About 20 years ago, I was sent to participate in an anti-terrorism exercise at the Disney Resort complex. The idea was that they used off duty personnel to respond to a simulated terrorist attack at one of the Disney resorts. Some of the people were there as responders, and some were chosen to be the terrorists. They had government employees who had been voluntold to be resort guests and serve as victims.
I was chosen to staff the one ambulance that they had for “real world” injuries, in the event that someone really got hurt, so they wouldn’t have to stop the exercise. It was great, because I got to stand around and learn, without having to worry about doing anything.
It started with a mass shooting. The initial response went well. Initial officers arrived, then SWAT, and SWAT began clearing the area. No shooter had yet been found. Then the command team got there and began coordinating everything. All was going smoothly, and according to procedure.
An hour into it, the exercise had to be stopped and then restarted because the OPFOR had figured out where the command post was likely to be (the parking lot where there were few cars) and placed a command detonated IED there. It wiped out most of the command post. The two guys who had command detonated the device (a car bomb) then strolled through the command post and shot every single person who was left.

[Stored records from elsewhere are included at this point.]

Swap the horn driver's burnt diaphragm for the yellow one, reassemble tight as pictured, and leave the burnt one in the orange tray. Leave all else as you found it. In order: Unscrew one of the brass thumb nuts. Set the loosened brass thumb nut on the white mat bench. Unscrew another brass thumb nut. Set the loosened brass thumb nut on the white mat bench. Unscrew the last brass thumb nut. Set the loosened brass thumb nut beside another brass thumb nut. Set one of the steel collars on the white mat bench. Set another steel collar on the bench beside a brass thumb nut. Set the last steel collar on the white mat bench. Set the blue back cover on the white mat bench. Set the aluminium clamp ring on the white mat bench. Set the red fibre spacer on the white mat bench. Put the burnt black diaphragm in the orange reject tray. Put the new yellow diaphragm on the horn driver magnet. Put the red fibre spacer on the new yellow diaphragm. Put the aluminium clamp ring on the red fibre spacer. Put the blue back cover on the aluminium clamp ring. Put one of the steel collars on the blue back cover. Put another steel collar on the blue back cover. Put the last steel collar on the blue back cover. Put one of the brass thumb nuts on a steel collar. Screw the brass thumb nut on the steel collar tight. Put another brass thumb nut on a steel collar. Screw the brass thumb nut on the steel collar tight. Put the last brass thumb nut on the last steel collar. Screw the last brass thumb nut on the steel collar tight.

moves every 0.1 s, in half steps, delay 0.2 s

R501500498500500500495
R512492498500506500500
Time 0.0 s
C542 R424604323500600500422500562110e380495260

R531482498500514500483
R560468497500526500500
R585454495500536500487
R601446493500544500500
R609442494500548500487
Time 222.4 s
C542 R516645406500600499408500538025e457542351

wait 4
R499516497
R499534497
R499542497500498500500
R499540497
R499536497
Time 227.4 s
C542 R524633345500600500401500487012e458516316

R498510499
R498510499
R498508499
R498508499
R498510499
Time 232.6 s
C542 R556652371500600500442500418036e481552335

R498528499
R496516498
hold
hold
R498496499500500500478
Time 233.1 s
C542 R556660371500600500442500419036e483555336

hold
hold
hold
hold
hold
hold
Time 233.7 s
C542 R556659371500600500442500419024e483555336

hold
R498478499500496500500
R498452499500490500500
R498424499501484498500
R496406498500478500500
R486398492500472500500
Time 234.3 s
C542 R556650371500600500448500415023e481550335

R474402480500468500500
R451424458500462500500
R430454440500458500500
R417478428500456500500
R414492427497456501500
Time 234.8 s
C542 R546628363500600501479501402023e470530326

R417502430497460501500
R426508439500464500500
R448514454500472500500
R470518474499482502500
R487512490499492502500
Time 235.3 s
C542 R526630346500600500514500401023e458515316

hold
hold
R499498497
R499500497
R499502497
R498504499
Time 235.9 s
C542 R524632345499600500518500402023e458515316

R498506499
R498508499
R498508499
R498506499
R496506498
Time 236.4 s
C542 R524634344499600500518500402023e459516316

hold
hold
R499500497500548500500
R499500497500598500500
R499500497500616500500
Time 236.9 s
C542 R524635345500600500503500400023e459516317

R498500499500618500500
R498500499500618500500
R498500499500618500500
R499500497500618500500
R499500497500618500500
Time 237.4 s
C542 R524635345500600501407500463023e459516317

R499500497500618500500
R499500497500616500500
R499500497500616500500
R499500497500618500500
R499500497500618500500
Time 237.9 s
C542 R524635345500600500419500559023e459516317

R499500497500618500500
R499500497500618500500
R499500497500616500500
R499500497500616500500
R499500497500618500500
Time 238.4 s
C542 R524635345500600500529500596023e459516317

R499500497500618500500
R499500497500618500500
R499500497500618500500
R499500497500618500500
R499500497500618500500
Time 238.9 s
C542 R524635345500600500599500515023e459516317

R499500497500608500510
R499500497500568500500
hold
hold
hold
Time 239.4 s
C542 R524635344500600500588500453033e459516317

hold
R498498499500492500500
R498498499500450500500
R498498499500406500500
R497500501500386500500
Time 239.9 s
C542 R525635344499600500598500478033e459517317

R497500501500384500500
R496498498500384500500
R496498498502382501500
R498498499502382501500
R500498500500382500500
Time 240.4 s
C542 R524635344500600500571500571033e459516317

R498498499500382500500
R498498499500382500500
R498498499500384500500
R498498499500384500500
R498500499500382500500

The incident commander complained that it was unrealistic for terrorists to know where his CP was going to be, so they started over.
That entire thing reminded me of the tabletop exercise that the Japanese had carried out in May of 1942, where the Japanese Navy was wargaming out the Midway attacks. Admiral Yamamoto hosted the exercise and invited all of the senior commanders involved in the Midway operation to participate.
His chief of staff ran the game and served as the chief umpire. The purpose of the exercise was to fight out the battle on paper first and expose any flaws in the Japanese plan so they could be corrected before launching the actual operation. The game was treated as a formality, and not a serious tool.
The player controlling the U.S. forces sent a flight of land-based bombers from Midway to attack the carriers. The game umpire rolled a pair of dice to determine how many hits were scored. The result of nine was enough to sink two carriers, Akagi and Kaga. The chief umpire did not believe the Americans would be so aggressive. Even if they were, he was confident the Japanese carriers would be up to the task of defending themselves, so he overruled the umpire and reduced the result to just three hits, meaning that Akagi was still afloat.
Every operation carried out by the Japanese Navy from the invasion of Midway and the Aleutians, down to the assault on Johnston and Hawaii, was carried out in the games without the slightest difficulty. The Imperial Navy handily won every engagement in these tabletop games. This was due to the conduct of Yamamoto’s Chief of Staff, Rear Admiral Ugaki, who was the chief umpire and who frequently intervened to set aside rulings made by the umpires.
How can we apply those lessons to the current day? I leave that to your own imaginations.